Shells, kites, target gongs—these are all casualties of simulated conflict. In Simulation Sickness, the stand-ins of small arms training appear as players in a security theatre. A shooting gong reappropriates its musical double meaning, reverberating with tactile transducers borrowed from vehicle simulators. Safety-orange flutes drone alongside, their colouring recalling the practice rifles that point bright muzzles at on-screen silhouettes. And a throbbing turtle shell alludes to the endangered animals that make their homes on the artillery ranges of several Eastern Canadian military bases. These landscapes, off-limits to people yet scarred by indirect fire, have paradoxically become conservation zones where wood turtles and other at-risk species survive amid the debris of spent shells, eking out a life in the blurred overlap of the real and the simulated.
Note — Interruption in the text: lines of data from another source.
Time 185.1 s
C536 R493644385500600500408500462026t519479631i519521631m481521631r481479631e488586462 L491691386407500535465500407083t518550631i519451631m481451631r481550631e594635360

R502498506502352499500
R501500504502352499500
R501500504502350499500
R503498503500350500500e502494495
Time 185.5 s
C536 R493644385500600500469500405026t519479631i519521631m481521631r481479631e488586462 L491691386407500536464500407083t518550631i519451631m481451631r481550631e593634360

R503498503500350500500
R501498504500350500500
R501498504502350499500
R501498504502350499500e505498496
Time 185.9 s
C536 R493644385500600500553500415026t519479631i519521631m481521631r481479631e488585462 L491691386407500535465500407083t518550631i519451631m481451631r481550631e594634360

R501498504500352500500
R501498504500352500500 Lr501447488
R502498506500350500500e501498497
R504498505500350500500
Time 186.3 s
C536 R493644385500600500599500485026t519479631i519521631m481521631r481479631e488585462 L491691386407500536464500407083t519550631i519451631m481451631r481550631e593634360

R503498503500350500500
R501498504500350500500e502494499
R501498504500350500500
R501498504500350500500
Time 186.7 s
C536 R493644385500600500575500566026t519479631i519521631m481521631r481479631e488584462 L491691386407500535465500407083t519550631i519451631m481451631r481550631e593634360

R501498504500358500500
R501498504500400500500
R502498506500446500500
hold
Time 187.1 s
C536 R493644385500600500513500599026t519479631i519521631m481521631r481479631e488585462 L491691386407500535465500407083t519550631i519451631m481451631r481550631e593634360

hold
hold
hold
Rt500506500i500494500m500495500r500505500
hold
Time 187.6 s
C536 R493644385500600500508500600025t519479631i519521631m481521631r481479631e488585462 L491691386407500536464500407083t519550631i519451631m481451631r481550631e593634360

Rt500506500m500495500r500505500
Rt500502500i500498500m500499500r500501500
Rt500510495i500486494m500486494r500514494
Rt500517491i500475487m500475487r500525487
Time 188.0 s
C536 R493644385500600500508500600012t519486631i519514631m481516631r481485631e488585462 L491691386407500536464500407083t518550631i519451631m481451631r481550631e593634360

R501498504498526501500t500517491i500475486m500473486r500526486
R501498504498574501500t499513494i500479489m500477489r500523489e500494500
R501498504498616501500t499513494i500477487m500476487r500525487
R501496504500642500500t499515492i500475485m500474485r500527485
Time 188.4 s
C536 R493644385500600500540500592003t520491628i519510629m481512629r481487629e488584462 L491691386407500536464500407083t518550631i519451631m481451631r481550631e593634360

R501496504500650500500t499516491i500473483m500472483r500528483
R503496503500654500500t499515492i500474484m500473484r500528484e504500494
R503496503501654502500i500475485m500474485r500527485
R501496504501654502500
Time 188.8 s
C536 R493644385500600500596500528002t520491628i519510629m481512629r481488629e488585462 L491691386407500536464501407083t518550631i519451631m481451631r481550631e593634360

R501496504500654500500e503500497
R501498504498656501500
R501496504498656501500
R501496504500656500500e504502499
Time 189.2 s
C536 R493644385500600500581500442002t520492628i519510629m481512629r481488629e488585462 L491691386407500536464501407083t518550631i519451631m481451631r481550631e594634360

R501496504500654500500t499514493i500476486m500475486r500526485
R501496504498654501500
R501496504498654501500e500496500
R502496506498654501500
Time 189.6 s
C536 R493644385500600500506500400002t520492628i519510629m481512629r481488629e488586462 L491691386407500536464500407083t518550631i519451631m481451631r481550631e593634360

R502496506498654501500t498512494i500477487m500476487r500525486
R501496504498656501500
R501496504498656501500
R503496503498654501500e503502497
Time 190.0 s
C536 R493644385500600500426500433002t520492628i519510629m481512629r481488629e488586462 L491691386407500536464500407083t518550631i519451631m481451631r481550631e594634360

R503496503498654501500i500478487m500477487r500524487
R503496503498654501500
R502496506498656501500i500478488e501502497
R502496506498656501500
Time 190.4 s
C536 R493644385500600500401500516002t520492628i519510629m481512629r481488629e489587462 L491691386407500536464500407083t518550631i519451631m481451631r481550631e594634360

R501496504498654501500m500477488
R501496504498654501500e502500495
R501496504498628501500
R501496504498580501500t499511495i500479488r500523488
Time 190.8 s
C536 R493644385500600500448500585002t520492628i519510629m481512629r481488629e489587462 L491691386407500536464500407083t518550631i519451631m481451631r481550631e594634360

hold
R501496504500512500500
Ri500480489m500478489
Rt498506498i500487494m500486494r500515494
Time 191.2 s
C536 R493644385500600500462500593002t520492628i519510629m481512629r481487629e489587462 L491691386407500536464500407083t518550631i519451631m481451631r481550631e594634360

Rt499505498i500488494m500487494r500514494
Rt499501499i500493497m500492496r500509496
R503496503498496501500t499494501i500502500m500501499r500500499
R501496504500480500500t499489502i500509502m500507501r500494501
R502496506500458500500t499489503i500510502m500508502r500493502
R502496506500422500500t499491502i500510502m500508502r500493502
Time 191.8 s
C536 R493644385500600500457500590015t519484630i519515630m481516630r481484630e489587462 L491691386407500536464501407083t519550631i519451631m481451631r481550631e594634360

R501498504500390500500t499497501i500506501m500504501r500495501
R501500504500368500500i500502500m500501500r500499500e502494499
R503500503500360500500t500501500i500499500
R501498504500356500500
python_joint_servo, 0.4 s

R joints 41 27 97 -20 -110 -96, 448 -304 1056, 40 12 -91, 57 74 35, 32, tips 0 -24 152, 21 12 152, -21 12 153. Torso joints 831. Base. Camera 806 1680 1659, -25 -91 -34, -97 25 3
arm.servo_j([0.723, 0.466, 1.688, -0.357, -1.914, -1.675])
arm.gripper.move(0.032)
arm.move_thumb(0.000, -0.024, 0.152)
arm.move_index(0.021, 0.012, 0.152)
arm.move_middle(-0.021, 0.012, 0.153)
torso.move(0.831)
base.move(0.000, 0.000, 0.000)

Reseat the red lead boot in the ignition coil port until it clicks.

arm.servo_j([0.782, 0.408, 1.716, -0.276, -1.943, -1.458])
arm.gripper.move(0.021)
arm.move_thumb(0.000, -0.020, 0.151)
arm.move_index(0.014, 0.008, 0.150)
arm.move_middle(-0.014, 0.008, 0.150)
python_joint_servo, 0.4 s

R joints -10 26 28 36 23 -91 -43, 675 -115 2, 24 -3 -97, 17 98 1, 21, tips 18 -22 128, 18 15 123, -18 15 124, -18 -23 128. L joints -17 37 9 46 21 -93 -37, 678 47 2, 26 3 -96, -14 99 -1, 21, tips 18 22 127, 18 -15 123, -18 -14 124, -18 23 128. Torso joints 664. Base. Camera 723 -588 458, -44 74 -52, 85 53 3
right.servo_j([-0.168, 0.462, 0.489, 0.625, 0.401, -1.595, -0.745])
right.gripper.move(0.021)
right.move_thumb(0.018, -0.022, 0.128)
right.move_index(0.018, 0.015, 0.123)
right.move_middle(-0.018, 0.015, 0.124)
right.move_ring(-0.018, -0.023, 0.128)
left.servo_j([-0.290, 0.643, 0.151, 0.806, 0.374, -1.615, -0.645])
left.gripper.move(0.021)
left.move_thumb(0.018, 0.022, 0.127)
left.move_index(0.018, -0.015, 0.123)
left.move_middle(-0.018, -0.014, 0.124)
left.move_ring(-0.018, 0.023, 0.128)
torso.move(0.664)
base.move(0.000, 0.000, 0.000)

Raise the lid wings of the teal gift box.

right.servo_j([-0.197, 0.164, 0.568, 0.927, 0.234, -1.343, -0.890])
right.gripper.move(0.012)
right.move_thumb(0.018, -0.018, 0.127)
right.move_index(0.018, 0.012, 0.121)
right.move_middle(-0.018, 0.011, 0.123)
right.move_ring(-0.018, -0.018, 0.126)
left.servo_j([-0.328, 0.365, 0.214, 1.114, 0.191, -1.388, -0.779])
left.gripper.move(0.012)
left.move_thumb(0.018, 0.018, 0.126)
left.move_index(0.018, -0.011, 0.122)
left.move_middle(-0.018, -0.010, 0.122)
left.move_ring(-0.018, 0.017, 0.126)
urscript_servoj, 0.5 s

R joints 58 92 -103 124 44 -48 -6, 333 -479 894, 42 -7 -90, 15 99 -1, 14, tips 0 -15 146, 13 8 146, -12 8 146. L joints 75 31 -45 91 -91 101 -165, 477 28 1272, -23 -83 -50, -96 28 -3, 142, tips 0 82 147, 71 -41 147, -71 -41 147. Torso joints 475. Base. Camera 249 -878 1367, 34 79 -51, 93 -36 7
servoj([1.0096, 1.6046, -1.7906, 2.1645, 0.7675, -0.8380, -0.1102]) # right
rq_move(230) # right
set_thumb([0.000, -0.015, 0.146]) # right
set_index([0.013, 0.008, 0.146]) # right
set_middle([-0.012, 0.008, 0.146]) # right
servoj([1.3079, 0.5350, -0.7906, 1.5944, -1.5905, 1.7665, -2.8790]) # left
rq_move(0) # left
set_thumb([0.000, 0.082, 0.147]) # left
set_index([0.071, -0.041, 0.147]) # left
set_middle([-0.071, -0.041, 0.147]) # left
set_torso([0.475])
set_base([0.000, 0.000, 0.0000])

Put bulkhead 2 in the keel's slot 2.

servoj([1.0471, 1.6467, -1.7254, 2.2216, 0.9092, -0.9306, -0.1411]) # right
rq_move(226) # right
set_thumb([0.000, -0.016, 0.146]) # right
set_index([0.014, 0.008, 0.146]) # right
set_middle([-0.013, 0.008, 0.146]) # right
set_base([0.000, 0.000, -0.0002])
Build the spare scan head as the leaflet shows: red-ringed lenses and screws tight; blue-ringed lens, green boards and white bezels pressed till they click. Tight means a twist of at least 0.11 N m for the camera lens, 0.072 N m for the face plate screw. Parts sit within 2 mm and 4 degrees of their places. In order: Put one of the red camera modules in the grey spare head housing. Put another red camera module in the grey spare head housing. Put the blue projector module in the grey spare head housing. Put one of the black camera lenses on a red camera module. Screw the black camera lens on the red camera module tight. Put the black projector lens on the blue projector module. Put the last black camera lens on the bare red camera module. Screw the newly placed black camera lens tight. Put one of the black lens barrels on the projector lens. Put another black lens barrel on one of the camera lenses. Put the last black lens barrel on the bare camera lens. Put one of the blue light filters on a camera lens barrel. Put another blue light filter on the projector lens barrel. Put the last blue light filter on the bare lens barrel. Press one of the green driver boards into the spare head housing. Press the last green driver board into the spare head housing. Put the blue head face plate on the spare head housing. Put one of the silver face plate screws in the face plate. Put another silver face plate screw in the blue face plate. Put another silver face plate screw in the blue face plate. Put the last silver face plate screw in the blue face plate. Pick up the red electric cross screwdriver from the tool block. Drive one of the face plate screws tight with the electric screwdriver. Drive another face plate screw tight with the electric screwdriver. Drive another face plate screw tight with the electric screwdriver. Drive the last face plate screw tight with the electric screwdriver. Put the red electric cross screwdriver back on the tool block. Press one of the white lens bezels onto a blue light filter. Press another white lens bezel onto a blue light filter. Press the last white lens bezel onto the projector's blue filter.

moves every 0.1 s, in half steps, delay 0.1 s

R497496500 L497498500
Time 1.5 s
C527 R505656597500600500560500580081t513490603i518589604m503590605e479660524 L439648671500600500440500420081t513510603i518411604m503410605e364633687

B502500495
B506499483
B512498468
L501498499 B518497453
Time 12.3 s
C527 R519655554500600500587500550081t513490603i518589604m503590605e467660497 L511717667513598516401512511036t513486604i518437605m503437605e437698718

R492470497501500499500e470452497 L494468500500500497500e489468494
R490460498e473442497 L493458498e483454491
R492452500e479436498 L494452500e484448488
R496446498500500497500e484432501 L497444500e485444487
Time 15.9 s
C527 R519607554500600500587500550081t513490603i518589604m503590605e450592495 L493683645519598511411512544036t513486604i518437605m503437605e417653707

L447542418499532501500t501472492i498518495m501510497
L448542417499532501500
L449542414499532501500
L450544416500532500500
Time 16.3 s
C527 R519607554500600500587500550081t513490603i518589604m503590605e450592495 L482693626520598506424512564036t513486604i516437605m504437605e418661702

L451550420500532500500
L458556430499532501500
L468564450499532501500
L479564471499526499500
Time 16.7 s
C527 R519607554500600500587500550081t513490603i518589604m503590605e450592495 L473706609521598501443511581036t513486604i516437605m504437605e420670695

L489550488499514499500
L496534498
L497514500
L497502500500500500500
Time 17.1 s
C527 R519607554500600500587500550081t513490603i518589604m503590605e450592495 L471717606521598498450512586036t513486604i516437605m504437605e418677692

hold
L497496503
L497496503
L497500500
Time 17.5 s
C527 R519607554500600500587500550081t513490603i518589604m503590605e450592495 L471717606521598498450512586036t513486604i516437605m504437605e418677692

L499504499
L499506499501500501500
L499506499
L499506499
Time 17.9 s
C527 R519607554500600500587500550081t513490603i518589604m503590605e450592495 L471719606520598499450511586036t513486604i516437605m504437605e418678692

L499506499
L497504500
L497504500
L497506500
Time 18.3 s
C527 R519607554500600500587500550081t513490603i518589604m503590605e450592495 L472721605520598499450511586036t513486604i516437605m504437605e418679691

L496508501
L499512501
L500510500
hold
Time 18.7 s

At the centre, a ticking slide projector keeps time as a virtual sun rises and falls within a military simulation software environment. Its image is cast upon a fighting kite, a precursor to the aerial surveillance of modern drones, as well as the practice target of ground-to-air combat exercises. Around it stand silhouetted figures, echoing the cut-outs of shooting ranges. But here their roles are reversed: no longer passive targets, now they perform as a musical trio. The projected slides offer discontiguous slices, strobing glimpses of a world inhabited by these ghostly surrogates. Although training environments are designed to dehumanize or even efface the opponent, this audiovisual installation stages a counter-simulation, where the abstractions of military design are unsettled by resonance, rhythm, and breath. In the suspended animation of the milsim, as in the drone’s harmonics, there is no movement but tension and release.